Twitter Comments said...

Sara on Twitter:

"Ram, it’s lovely to read about your grandma, a loving and strong woman. You are honoring her memory by your writing."

Kousi (Shoba's friend) said...

Such a nice write up ram..

Fresh in my memory her temple.visits.

Very sad that we have lost half the people whom we have grown up with.

Whenever I think of her I can only asssociate with love,care, warmth and her strong will power.

Ram whenever I feel sad and miss people I immediately think of their admirable qualities and like to practice it in my life.

Liked the way you ended thanking Mylapore & Mami.

Anu Warrier said...

Good read, Ram. I've always liked your personal essays. :)

RM said...

Thank you, Anu. So nice to see your comment.

Unknown said...

Dear Ram Murali Sir,

Not sure whether the previous comment that I had posted had been accepted by your blog under comments section or got filtered out.


By the way, MYlapore, Alwarpet is incidentally a place where I have been earning my livelihood for about 11 plus years without accounting for the breaks in between to work at other geographies forming part of Chennai

In case my previous comment was not posted successfully, I am redoing the copy-pasting of the following exchange I had with my long term neighbourhood friend.

​[15/4/2017, 12:43] My friend: I have suggested comfort home to my parents already.

[15/4/2017, 12:44] My friend: I said my mom that she shudnt be wasting time in serving me n dad all her life

[15/4/2017, 12:45] Thandri R N: She can't do that even if you forcefully asked her to do.
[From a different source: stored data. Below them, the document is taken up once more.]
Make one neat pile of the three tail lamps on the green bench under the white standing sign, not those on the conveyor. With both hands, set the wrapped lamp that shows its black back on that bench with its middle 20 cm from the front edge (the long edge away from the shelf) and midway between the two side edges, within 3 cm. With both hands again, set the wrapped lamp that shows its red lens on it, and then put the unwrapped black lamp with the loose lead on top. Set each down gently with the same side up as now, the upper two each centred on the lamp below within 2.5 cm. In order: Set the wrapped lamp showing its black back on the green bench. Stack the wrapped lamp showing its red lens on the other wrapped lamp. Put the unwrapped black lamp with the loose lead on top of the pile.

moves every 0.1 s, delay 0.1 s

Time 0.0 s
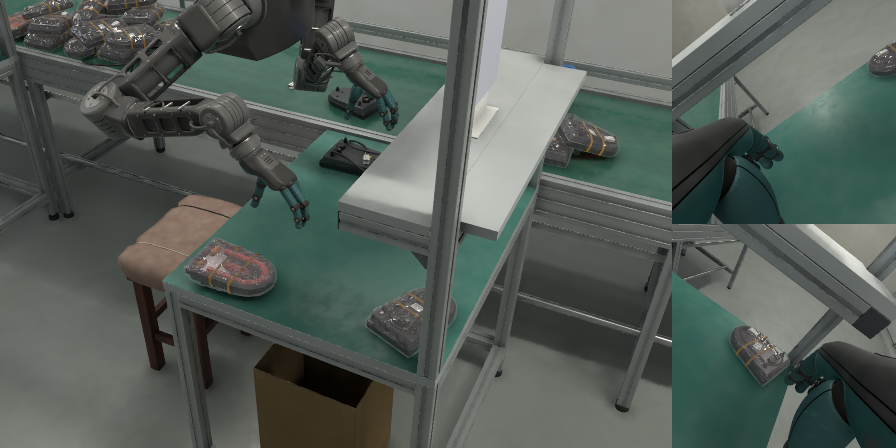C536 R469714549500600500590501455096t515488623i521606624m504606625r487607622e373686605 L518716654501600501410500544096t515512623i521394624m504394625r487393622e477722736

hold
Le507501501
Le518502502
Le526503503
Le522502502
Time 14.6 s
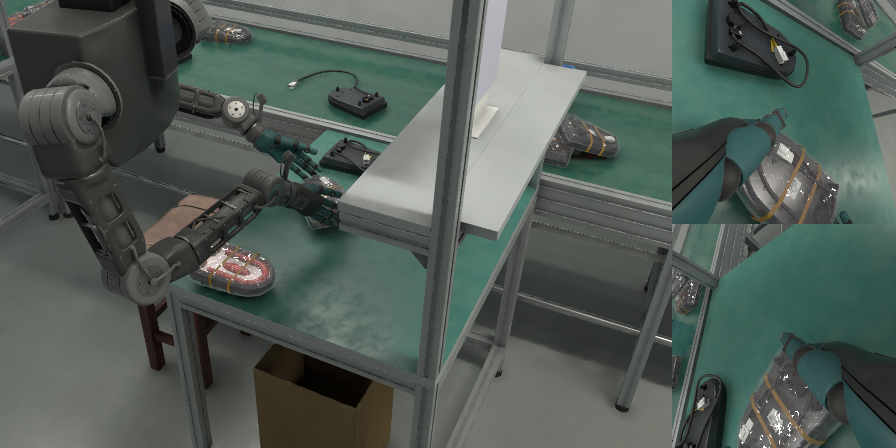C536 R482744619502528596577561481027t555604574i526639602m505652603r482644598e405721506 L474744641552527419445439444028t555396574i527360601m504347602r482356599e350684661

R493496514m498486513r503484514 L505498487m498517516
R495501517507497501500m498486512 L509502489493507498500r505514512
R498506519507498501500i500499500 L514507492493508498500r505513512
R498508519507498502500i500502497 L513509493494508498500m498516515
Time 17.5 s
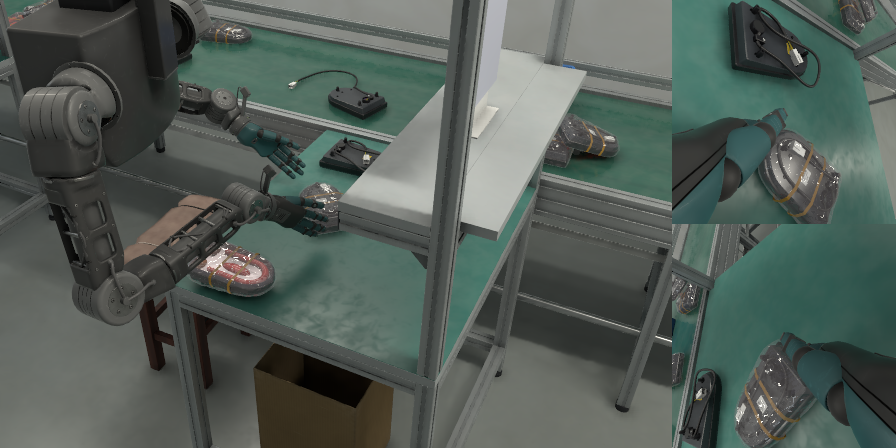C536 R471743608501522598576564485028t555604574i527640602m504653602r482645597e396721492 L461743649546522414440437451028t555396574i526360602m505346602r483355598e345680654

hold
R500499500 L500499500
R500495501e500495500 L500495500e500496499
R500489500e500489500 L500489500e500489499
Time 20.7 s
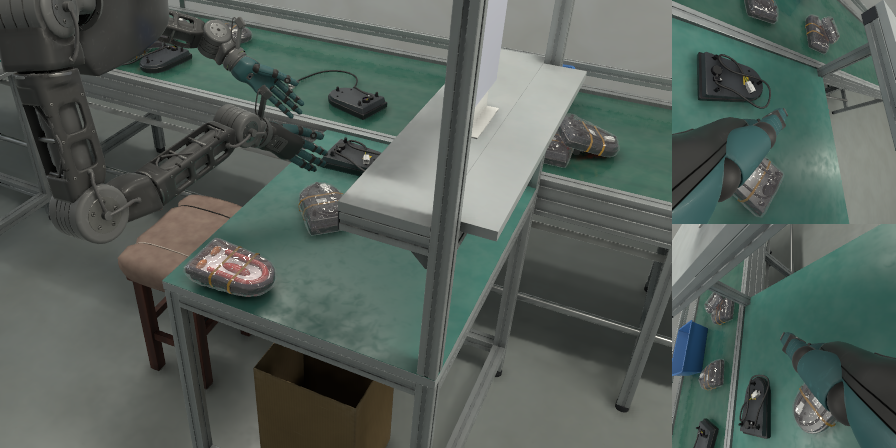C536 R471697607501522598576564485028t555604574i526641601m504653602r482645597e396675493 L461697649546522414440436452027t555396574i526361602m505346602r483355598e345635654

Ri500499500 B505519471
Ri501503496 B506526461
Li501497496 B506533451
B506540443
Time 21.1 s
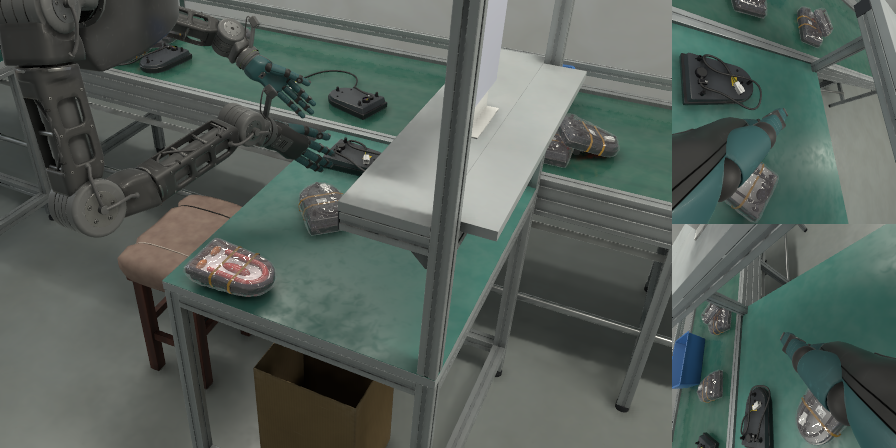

She will be by your side.

[15/4/2017, 12:45] Thandri R N: She has been brought up that way.

[15/4/2017, 12:46] My friend: Again her conditioning. But i m not guilty.

[15/4/2017, 12:47] Thandri R N: Need not be guilty....We can be empathetic...That they are the last leg of the dharma which our culture has so far nurtured and passed on...

[15/4/2017, 12:53] Thandri R N: Otherwise we are only feeding Elon Musk kind of futuristic ideas....Of course, humans may be so absorbed by all these technological wonders ..

They may be able to generate powers by bringing helium from Mars...Or from moon....And may also invent homes there like climate controlled house settings mirroring earth way of living....

I only get to reminisce J. Krishnamurti's remark that "thought can go to moon but it can't be quiet".


It felt nostalgic to read about your thoughts on your grandma.

Please accept my greetings and a big HI to you.